Вопреки абсурду. Как я покорял Россию, а она - меня (Дальгрен) - страница 49

Оба позвонили мне на следующий день. Выяснилось, что захоронения находились за пределами нашей территории. Ближайшее было на лесной опушке примерно в двух с половиной километрах от нас. Независимо друг от друга они описали это место как уединенный лесистый и очень живописный, по их словам, уголок.

По возвращении в Москву я первым делом отправился посмотреть на это место. Пройти к могилам было несложно, поскольку в заборе давно появились дыры. Это были небольшие холмики, поросшие деревьями и кустарником. Несмотря на теплую погоду, меня колотила дрожь. В это невозможно было поверить – передо мной было свидетельство всех ужасов сталинской эпохи, о которых я читал в книгах.

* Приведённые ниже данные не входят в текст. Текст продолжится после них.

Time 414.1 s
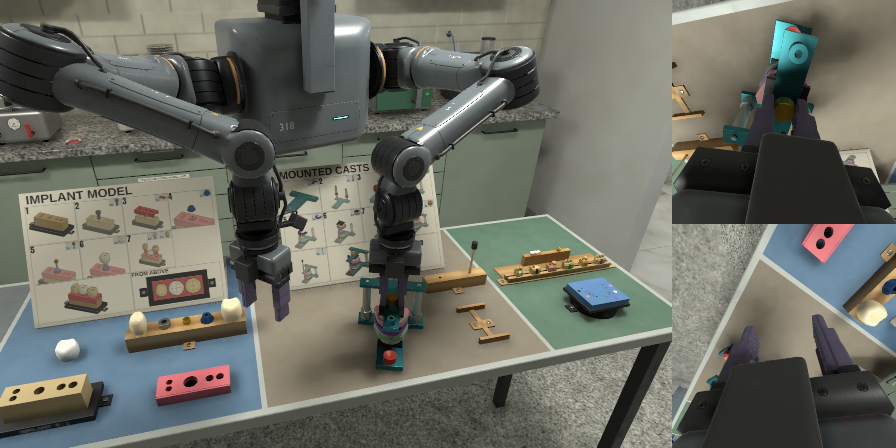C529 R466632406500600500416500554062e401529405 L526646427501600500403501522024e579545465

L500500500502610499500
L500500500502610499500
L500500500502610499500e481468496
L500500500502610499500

Помню, я долго стоял, охваченный тяжелыми раздумьями, не в силах уйти оттуда. Сюда по ночам свозили людей, иногда целыми семьями, и потом расстреливали у свежевырытых рвов. У большинства москвичей есть родственники, погибшие от сталинских репрессий. Несмотря на это, никто как будто не заботился об этих братских могилах. Никто к ним не приходит, нет памятников.

Интересно, что и помощник, и советник, оба россияне, назвали это место живописным. Я могу объяснить это только тем, что последние несколько столетий русские должны были, пересилив себя, забыть о прошлом, чтобы жить дальше.

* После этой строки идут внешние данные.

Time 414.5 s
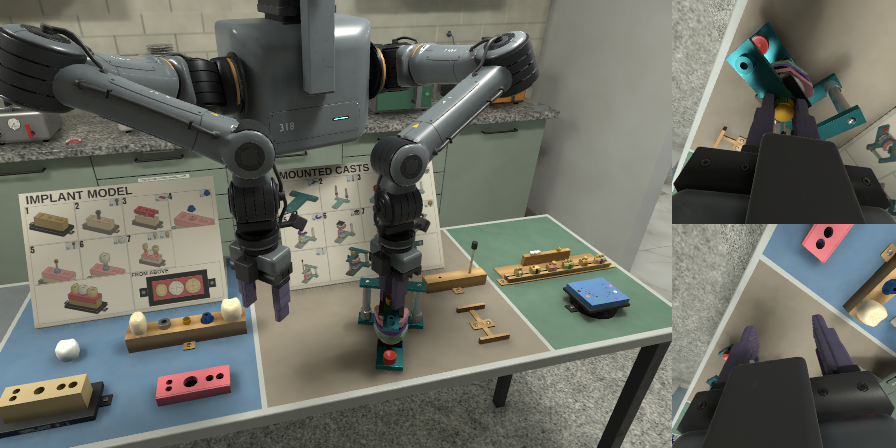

Меня вообще удивило отношение жителей России к смерти и к мертвым. Это одно из ярких и не самых приятных впечатлений, которые мне и моей семье довелось испытать в Москве. Чаще всего мы сталкивались с этим, когда становились очевидцами недавно произошедшей аварии. Меня поразило, что мертвые могут вот так просто лежать на проезжей части, ничем не прикрытые, брошенные, оставленные на всеобщее обозрение. В голове не укладывалось, как может милиционер стоять в двух шагах от трупа и курить, буднично обсуждая что-то с напарником. Прохожие, в свою очередь, как будто считали эту сцену совершенно обыденной, а я весь день после этого не мог прийти в себя. Однажды мы проходили мимо очередной такой страшной аварии, и наша знакомая москвичка, оживившись, с заметной долей любопытства произнесла: «Ого, смотрите – труп!»

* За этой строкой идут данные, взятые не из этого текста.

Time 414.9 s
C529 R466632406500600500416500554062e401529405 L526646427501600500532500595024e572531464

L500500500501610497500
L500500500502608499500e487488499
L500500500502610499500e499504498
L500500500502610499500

Это напомнило мне о размышлениях, которые преследовали меня после посещения места массовых захоронений под Москвой. Почему мы воспринимаем смерть так по-разному?

Вскоре мы получили от властей необычную официальную бумагу. В ней не только указывалось расположение массовых захоронений, но и сообщалось, что они являются наследием преступного периода в истории России. Ничего похожего мне никогда больше не доводилось получать от российских органов власти.